Princípio da Não-contradição. Lê-se “é necessário que para todo x, se x é
casado, então x não é solteiro, então ou x é solteiro ou x é casado”. Mesmo
proposições matemáticas, que, em Kant, são sintéticas e a priori, independem
de verificação intersubjetiva para estarem corretas (e inclusive, gostaria de
frisar que o próprio Hoppe rejeita o relativismo discursivo do Habermas em
“Equally silly, some critics have charged me for supposedly claiming, falsely,
that the truth of a proposition depends on someone making this proposition. But
nowhere did I claim any such thing” – Hoppe, Hans-Hermann, “On the Ethics of
Argumentation”, PFS 2016), basta que adicionemos sucessivamente no tempo
uma unidade a outra para que obtenhamos o resultado da soma de um a outro
como duas unidades. Agora que mostramos a priori como essa proposição é
claramente falsa, entraremos agora em um contexto empírico.
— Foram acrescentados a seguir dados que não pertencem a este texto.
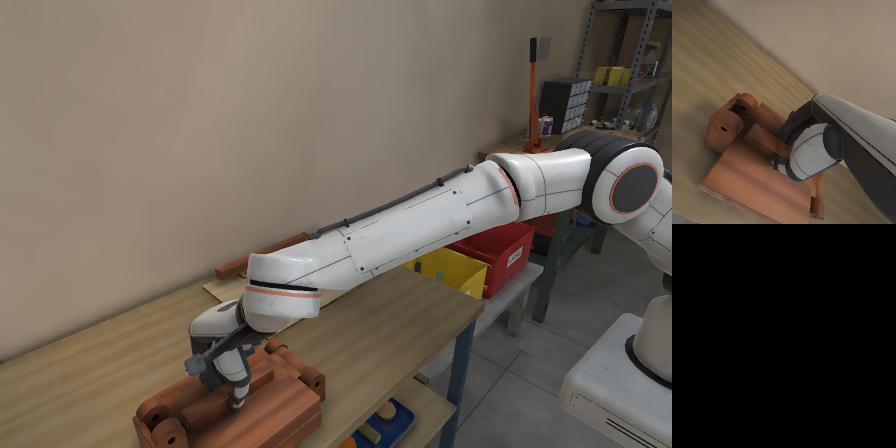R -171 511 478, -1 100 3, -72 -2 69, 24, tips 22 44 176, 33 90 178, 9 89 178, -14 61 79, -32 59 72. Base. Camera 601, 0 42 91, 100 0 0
Podemos
demonstrar empiricamente que essa proposição é falsa consultando o livro
Principia Mathematica, do Bertrand Russell (Agradecimentos, em especial, ao
Igor Angélico, pelo exemplo), página 378:

Justificação de 1 + 1 = 2 segundo Bertrand Russell, mostrando


empiricamente que a proposição de que toda justificação é argumentativa é
falsa.

Lembremo-nos, agora, da ética kantiana, que foi justificada em seus


livros “Crítica da Razão Prática”, “Fundamentação da Metafísica dos
Costumes” e “A Metafísica dos Costumes”, sem a necessidade de qualquer
atividade intersubjetiva envolvendo o autor, Kant, e qualquer outro sujeito.
Geralmente objetam dizendo que o livro é o instrumento no qual Kant usa para
argumentar, e que passa a ser uma argumentação a partir do momento que ele
mostra para alguém; no livro, porém, a proposição já está justificada, ele já
chegou a uma conclusão antes de apresentar o livro a outra pessoa. A
premissa primeira da ética argumentativa é patética, e nada mais. Obtemos,
então, que a defesa racional de argumentos independe de qualquer troca que
seja feita com esses argumentos, e sequer que esses argumentos só podem
ser provados verdadeiros enquanto há comunicação intersubjetiva. Sendo
assim, é possível que justifiquemos algo fora de uma argumentação e,
portanto, a pressuposição da autopropriedade é meramente contingente e,
dessa forma, é possível que provemos éticas sem ter de presumi-la.